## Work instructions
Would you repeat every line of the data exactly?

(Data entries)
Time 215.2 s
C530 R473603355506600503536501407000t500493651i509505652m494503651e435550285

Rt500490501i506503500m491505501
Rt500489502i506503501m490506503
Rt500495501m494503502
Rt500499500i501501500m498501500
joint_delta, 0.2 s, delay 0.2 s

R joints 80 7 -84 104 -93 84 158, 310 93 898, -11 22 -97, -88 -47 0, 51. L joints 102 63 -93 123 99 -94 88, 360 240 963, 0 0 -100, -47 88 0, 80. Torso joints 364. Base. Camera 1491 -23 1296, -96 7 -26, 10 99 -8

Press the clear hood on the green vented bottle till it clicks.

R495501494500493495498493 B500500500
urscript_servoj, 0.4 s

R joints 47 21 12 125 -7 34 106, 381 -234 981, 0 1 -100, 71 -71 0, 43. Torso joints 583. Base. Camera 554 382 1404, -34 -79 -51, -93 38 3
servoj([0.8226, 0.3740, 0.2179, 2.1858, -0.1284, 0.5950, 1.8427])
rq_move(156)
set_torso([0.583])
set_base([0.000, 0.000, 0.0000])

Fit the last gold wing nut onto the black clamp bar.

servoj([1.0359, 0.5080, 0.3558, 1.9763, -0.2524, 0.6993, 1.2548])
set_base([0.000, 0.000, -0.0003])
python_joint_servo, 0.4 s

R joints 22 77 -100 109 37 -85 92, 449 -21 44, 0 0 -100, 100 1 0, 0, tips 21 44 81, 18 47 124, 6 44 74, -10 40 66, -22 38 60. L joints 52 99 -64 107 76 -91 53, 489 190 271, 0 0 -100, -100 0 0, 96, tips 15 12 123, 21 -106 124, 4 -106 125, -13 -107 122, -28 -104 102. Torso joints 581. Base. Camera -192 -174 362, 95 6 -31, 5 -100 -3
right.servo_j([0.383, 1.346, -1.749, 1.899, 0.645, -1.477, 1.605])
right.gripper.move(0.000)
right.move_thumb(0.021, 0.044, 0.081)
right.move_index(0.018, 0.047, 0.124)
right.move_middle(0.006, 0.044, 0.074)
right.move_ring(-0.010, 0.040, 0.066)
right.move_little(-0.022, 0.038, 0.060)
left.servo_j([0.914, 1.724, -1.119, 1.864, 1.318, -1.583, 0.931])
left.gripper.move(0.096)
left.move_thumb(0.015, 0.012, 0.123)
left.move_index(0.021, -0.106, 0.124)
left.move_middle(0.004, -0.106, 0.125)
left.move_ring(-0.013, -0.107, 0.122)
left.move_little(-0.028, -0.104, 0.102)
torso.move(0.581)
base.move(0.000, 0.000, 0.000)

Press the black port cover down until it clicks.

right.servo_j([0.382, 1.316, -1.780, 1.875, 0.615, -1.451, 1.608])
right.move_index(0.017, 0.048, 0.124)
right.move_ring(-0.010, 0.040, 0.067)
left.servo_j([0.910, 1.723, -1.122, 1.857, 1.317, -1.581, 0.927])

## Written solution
Time 215.2 s
C530 R473603355506600503536501407000t500493651i509505652m494503651e435550285

Rt500490501i506503500m491505501
Rt500489502i506503501m490506503
Rt500495501m494503502
Rt500499500i501501500m498501500
joint_delta, 0.2 s, delay 0.2 s

R joints 80 7 -84 104 -93 84 158, 310 93 898, -11 22 -97, -88 -47 0, 51. L joints 102 63 -93 123 99 -94 88, 360 240 963, 0 0 -100, -47 88 0, 80. Torso joints 364. Base. Camera 1491 -23 1296, -96 7 -26, 10 99 -8

Press the clear hood on the green vented bottle till it clicks.

R495501494500493495498493 B500500500
urscript_servoj, 0.4 s

R joints 47 21 12 125 -7 34 106, 381 -234 981, 0 1 -100, 71 -71 0, 43. Torso joints 583. Base. Camera 554 382 1404, -34 -79 -51, -93 38 3
servoj([0.8226, 0.3740, 0.2179, 2.1858, -0.1284, 0.5950, 1.8427])
rq_move(156)
set_torso([0.583])
set_base([0.000, 0.000, 0.0000])

Fit the last gold wing nut onto the black clamp bar.

servoj([1.0359, 0.5080, 0.3558, 1.9763, -0.2524, 0.6993, 1.2548])
set_base([0.000, 0.000, -0.0003])
python_joint_servo, 0.4 s

R joints 22 77 -100 109 37 -85 92, 449 -21 44, 0 0 -100, 100 1 0, 0, tips 21 44 81, 18 47 124, 6 44 74, -10 40 66, -22 38 60. L joints 52 99 -64 107 76 -91 53, 489 190 271, 0 0 -100, -100 0 0, 96, tips 15 12 123, 21 -106 124, 4 -106 125, -13 -107 122, -28 -104 102. Torso joints 581. Base. Camera -192 -174 362, 95 6 -31, 5 -100 -3
right.servo_j([0.383, 1.346, -1.749, 1.899, 0.645, -1.477, 1.605])
right.gripper.move(0.000)
right.move_thumb(0.021, 0.044, 0.081)
right.move_index(0.018, 0.047, 0.124)
right.move_middle(0.006, 0.044, 0.074)
right.move_ring(-0.010, 0.040, 0.066)
right.move_little(-0.022, 0.038, 0.060)
left.servo_j([0.914, 1.724, -1.119, 1.864, 1.318, -1.583, 0.931])
left.gripper.move(0.096)
left.move_thumb(0.015, 0.012, 0.123)
left.move_index(0.021, -0.106, 0.124)
left.move_middle(0.004, -0.106, 0.125)
left.move_ring(-0.013, -0.107, 0.122)
left.move_little(-0.028, -0.104, 0.102)
torso.move(0.581)
base.move(0.000, 0.000, 0.000)

Press the black port cover down until it clicks.

right.servo_j([0.382, 1.316, -1.780, 1.875, 0.615, -1.451, 1.608])
right.move_index(0.017, 0.048, 0.124)
right.move_ring(-0.010, 0.040, 0.067)
left.servo_j([0.910, 1.723, -1.122, 1.857, 1.317, -1.581, 0.927])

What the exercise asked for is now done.